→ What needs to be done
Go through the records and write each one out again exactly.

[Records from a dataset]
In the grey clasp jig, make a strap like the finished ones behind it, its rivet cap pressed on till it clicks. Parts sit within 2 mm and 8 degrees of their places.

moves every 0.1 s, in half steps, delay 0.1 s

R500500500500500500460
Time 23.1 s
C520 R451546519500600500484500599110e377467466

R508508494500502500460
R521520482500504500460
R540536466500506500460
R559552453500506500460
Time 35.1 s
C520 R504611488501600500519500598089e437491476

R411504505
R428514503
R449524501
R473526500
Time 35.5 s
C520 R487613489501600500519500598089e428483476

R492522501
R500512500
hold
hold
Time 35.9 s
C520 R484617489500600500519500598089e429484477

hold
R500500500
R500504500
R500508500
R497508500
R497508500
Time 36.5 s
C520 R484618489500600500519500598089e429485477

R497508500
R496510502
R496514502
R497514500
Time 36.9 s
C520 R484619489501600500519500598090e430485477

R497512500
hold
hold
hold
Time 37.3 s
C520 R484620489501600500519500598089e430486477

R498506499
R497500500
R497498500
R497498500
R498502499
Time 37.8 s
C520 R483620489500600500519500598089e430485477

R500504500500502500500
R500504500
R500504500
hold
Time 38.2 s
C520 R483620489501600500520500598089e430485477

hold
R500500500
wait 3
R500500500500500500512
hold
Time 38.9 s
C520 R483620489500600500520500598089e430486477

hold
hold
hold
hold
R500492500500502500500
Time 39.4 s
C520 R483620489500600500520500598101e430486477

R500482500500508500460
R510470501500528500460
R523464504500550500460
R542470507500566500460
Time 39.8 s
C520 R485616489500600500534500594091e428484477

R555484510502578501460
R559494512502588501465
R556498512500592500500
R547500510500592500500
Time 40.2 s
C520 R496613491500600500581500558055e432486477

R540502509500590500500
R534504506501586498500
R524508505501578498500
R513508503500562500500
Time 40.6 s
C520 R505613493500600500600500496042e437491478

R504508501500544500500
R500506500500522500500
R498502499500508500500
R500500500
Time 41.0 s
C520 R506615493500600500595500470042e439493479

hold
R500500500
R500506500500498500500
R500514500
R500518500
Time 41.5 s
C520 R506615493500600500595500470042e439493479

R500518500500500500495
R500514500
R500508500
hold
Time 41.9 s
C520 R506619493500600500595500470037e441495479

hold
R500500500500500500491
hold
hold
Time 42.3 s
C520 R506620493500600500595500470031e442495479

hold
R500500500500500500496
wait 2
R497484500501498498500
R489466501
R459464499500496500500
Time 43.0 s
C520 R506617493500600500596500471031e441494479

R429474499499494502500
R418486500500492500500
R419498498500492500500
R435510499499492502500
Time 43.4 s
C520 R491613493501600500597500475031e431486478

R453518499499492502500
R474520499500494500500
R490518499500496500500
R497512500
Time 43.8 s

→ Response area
In the grey clasp jig, make a strap like the finished ones behind it, its rivet cap pressed on till it clicks. Parts sit within 2 mm and 8 degrees of their places.

moves every 0.1 s, in half steps, delay 0.1 s

R500500500500500500460
Time 23.1 s
C520 R451546519500600500484500599110e377467466

R508508494500502500460
R521520482500504500460
R540536466500506500460
R559552453500506500460
Time 35.1 s
C520 R504611488501600500519500598089e437491476

R411504505
R428514503
R449524501
R473526500
Time 35.5 s
C520 R487613489501600500519500598089e428483476

R492522501
R500512500
hold
hold
Time 35.9 s
C520 R484617489500600500519500598089e429484477

hold
R500500500
R500504500
R500508500
R497508500
R497508500
Time 36.5 s
C520 R484618489500600500519500598089e429485477

R497508500
R496510502
R496514502
R497514500
Time 36.9 s
C520 R484619489501600500519500598090e430485477

R497512500
hold
hold
hold
Time 37.3 s
C520 R484620489501600500519500598089e430486477

R498506499
R497500500
R497498500
R497498500
R498502499
Time 37.8 s
C520 R483620489500600500519500598089e430485477

R500504500500502500500
R500504500
R500504500
hold
Time 38.2 s
C520 R483620489501600500520500598089e430485477

hold
R500500500
wait 3
R500500500500500500512
hold
Time 38.9 s
C520 R483620489500600500520500598089e430486477

hold
hold
hold
hold
R500492500500502500500
Time 39.4 s
C520 R483620489500600500520500598101e430486477

R500482500500508500460
R510470501500528500460
R523464504500550500460
R542470507500566500460
Time 39.8 s
C520 R485616489500600500534500594091e428484477

R555484510502578501460
R559494512502588501465
R556498512500592500500
R547500510500592500500
Time 40.2 s
C520 R496613491500600500581500558055e432486477

R540502509500590500500
R534504506501586498500
R524508505501578498500
R513508503500562500500
Time 40.6 s
C520 R505613493500600500600500496042e437491478

R504508501500544500500
R500506500500522500500
R498502499500508500500
R500500500
Time 41.0 s
C520 R506615493500600500595500470042e439493479

hold
R500500500
R500506500500498500500
R500514500
R500518500
Time 41.5 s
C520 R506615493500600500595500470042e439493479

R500518500500500500495
R500514500
R500508500
hold
Time 41.9 s
C520 R506619493500600500595500470037e441495479

hold
R500500500500500500491
hold
hold
Time 42.3 s
C520 R506620493500600500595500470031e442495479

hold
R500500500500500500496
wait 2
R497484500501498498500
R489466501
R459464499500496500500
Time 43.0 s
C520 R506617493500600500596500471031e441494479

R429474499499494502500
R418486500500492500500
R419498498500492500500
R435510499499492502500
Time 43.4 s
C520 R491613493501600500597500475031e431486478

R453518499499492502500
R474520499500494500500
R490518499500496500500
R497512500
Time 43.8 s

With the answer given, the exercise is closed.